Antipterna monostropha

Scientific classification
- Kingdom: Animalia
- Phylum: Arthropoda
- Class: Insecta
- Order: Lepidoptera
- Family: Oecophoridae
- Genus: Antipterna
- Species: A. monostropha
- Binomial name: Antipterna monostropha (Meyrick, 1885)
- Synonyms: Ocystola monostropha Meyrick, 1885

= Antipterna monostropha =

- Authority: (Meyrick, 1885)
- Synonyms: Ocystola monostropha Meyrick, 1885

Species of moth

Antipterna monostropha is a species of moth in the family Oecophoridae, first described by Edward Meyrick in 1885 as Ocystola monostropha. The lectotype for Ocystola monostropha was collected at Blackheath, New South Wales.

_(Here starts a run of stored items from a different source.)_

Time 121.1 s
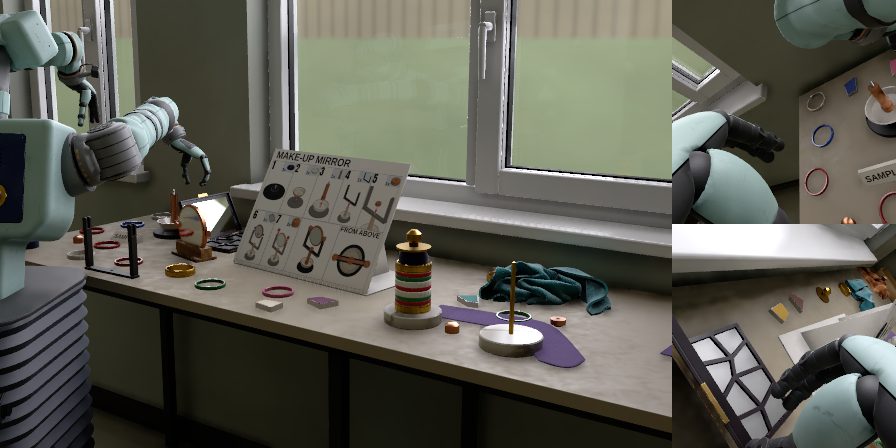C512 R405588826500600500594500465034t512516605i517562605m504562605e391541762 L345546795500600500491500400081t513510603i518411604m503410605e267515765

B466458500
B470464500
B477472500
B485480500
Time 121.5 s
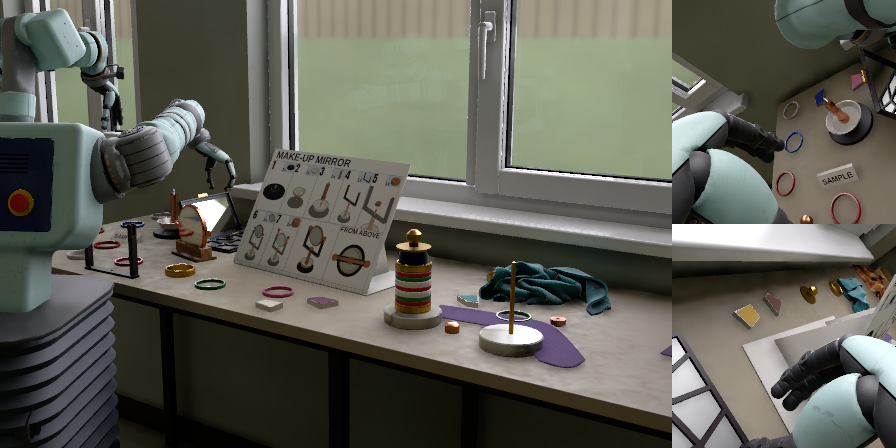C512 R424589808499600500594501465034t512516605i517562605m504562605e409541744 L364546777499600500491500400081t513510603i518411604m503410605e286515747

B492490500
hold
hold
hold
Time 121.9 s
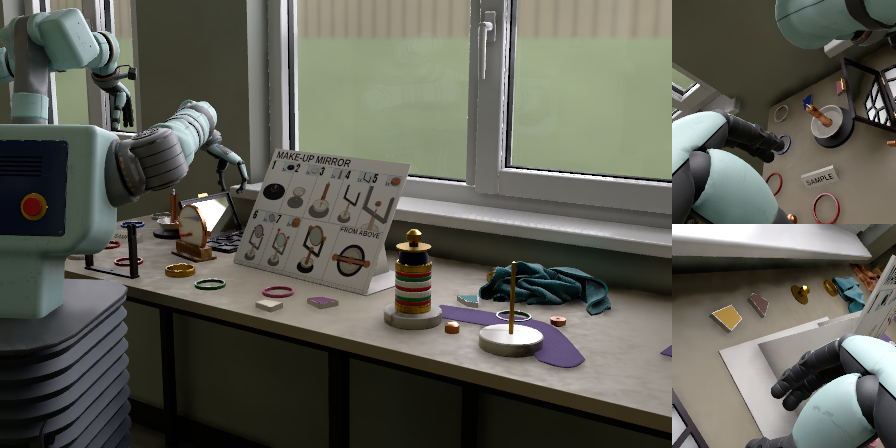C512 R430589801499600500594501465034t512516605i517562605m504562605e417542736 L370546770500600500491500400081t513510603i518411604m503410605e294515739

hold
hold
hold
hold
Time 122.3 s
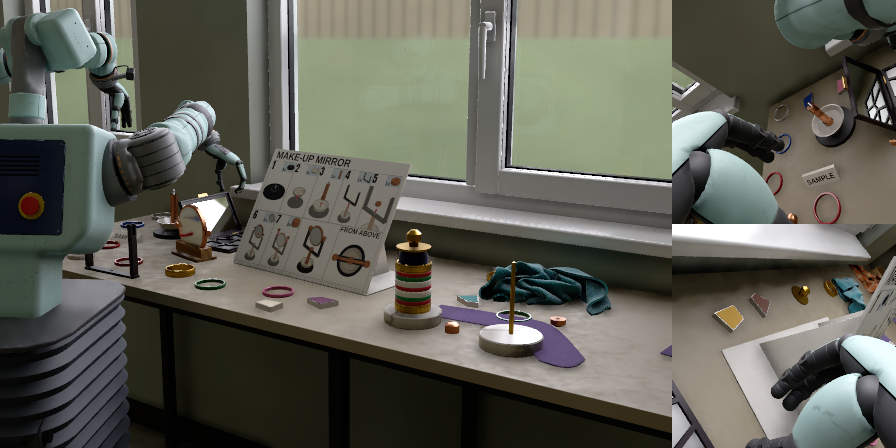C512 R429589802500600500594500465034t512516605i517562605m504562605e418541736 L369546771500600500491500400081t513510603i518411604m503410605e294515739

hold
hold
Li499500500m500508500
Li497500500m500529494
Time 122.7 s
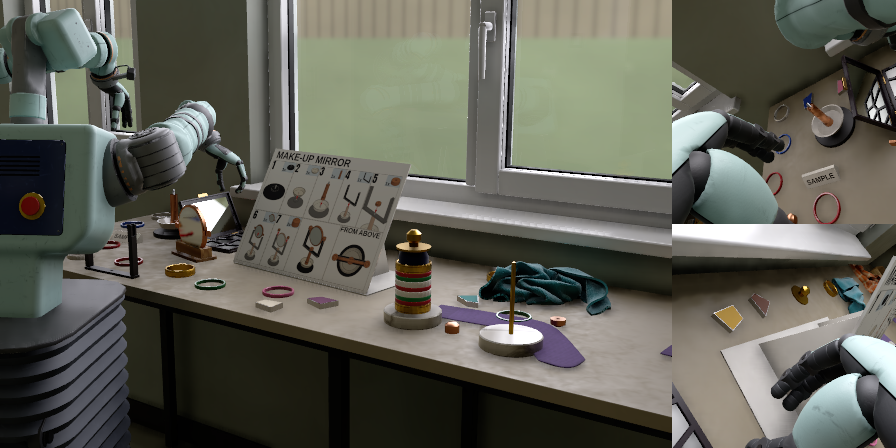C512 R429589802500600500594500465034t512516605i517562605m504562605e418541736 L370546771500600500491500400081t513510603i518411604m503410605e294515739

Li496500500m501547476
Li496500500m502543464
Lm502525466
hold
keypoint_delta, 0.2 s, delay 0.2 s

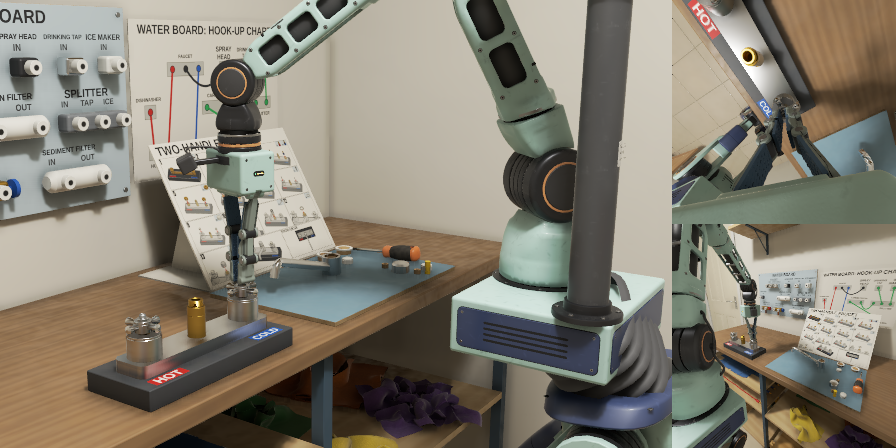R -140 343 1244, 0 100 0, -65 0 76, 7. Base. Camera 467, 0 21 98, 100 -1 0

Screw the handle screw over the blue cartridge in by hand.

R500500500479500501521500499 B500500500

Occurrence data from GBIF shows A. monostropha occurring in Western Australia, South Australia, New South Wales, and Queensland.

==Meyrick's description==

Male & female: 16-20 mm. Head white, crown slightly greyish-tinged. Palpi white, anteriorly grey; terminal joint ⅔ of second. Antennae whitish, ciliations 5. Thorax light grey. Abdomen ochreous-whitish. Legs grey, posterior pair whitish. Forewings elongate, narrow, costa moderately arched, apex acute, hindmargin slightly sinuate, extremely oblique; shining white, very faintly ochreous-tinged; dorsal half suffused with light ochreous-grey from base to anal angle: cilia ochreous-white, beneath anal angle pale greyish-ochreous. Hindwings broad-lanceolate, ac\ite, veins 3 and 4 more or less remote or even parallel; grey; cilia very pale greyish-ochreous.

Sydney and Blackheath (3500 feet), New South Wales; rather common from September to November.